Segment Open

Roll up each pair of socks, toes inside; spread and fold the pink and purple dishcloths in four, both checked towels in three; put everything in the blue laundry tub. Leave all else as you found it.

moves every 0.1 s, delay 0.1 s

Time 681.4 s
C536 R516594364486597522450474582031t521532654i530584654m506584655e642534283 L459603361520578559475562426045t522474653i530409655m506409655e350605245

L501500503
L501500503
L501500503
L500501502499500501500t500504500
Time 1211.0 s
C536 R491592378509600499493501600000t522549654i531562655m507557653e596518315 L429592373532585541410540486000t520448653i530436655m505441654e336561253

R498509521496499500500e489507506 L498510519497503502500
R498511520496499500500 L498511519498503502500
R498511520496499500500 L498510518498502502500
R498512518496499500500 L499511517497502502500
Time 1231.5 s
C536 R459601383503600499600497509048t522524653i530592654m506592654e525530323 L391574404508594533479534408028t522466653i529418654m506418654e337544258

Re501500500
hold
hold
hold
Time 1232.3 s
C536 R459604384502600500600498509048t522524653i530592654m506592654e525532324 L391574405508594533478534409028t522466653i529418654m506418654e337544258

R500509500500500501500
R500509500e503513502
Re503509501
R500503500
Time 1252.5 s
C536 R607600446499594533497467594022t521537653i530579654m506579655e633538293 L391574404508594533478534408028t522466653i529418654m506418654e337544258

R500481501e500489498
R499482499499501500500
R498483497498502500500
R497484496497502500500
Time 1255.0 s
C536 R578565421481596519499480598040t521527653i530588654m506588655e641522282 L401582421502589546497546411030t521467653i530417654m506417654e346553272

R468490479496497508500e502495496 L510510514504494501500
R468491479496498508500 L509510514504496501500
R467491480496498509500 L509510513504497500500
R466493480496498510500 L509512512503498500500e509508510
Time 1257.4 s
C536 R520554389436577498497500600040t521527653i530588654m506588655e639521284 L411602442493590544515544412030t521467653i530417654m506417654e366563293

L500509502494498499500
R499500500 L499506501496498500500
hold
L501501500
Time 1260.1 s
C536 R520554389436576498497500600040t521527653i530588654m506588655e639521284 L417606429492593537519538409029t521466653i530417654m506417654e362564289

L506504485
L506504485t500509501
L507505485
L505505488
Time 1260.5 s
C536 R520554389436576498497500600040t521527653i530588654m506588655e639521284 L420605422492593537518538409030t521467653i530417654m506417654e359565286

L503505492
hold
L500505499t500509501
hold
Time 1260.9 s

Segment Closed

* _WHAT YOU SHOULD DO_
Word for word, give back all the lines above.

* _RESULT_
Roll up each pair of socks, toes inside; spread and fold the pink and purple dishcloths in four, both checked towels in three; put everything in the blue laundry tub. Leave all else as you found it.

moves every 0.1 s, delay 0.1 s

Time 681.4 s
C536 R516594364486597522450474582031t521532654i530584654m506584655e642534283 L459603361520578559475562426045t522474653i530409655m506409655e350605245

L501500503
L501500503
L501500503
L500501502499500501500t500504500
Time 1211.0 s
C536 R491592378509600499493501600000t522549654i531562655m507557653e596518315 L429592373532585541410540486000t520448653i530436655m505441654e336561253

R498509521496499500500e489507506 L498510519497503502500
R498511520496499500500 L498511519498503502500
R498511520496499500500 L498510518498502502500
R498512518496499500500 L499511517497502502500
Time 1231.5 s
C536 R459601383503600499600497509048t522524653i530592654m506592654e525530323 L391574404508594533479534408028t522466653i529418654m506418654e337544258

Re501500500
hold
hold
hold
Time 1232.3 s
C536 R459604384502600500600498509048t522524653i530592654m506592654e525532324 L391574405508594533478534409028t522466653i529418654m506418654e337544258

R500509500500500501500
R500509500e503513502
Re503509501
R500503500
Time 1252.5 s
C536 R607600446499594533497467594022t521537653i530579654m506579655e633538293 L391574404508594533478534408028t522466653i529418654m506418654e337544258

R500481501e500489498
R499482499499501500500
R498483497498502500500
R497484496497502500500
Time 1255.0 s
C536 R578565421481596519499480598040t521527653i530588654m506588655e641522282 L401582421502589546497546411030t521467653i530417654m506417654e346553272

R468490479496497508500e502495496 L510510514504494501500
R468491479496498508500 L509510514504496501500
R467491480496498509500 L509510513504497500500
R466493480496498510500 L509512512503498500500e509508510
Time 1257.4 s
C536 R520554389436577498497500600040t521527653i530588654m506588655e639521284 L411602442493590544515544412030t521467653i530417654m506417654e366563293

L500509502494498499500
R499500500 L499506501496498500500
hold
L501501500
Time 1260.1 s
C536 R520554389436576498497500600040t521527653i530588654m506588655e639521284 L417606429492593537519538409029t521466653i530417654m506417654e362564289

L506504485
L506504485t500509501
L507505485
L505505488
Time 1260.5 s
C536 R520554389436576498497500600040t521527653i530588654m506588655e639521284 L420605422492593537518538409030t521467653i530417654m506417654e359565286

L503505492
hold
L500505499t500509501
hold
Time 1260.9 s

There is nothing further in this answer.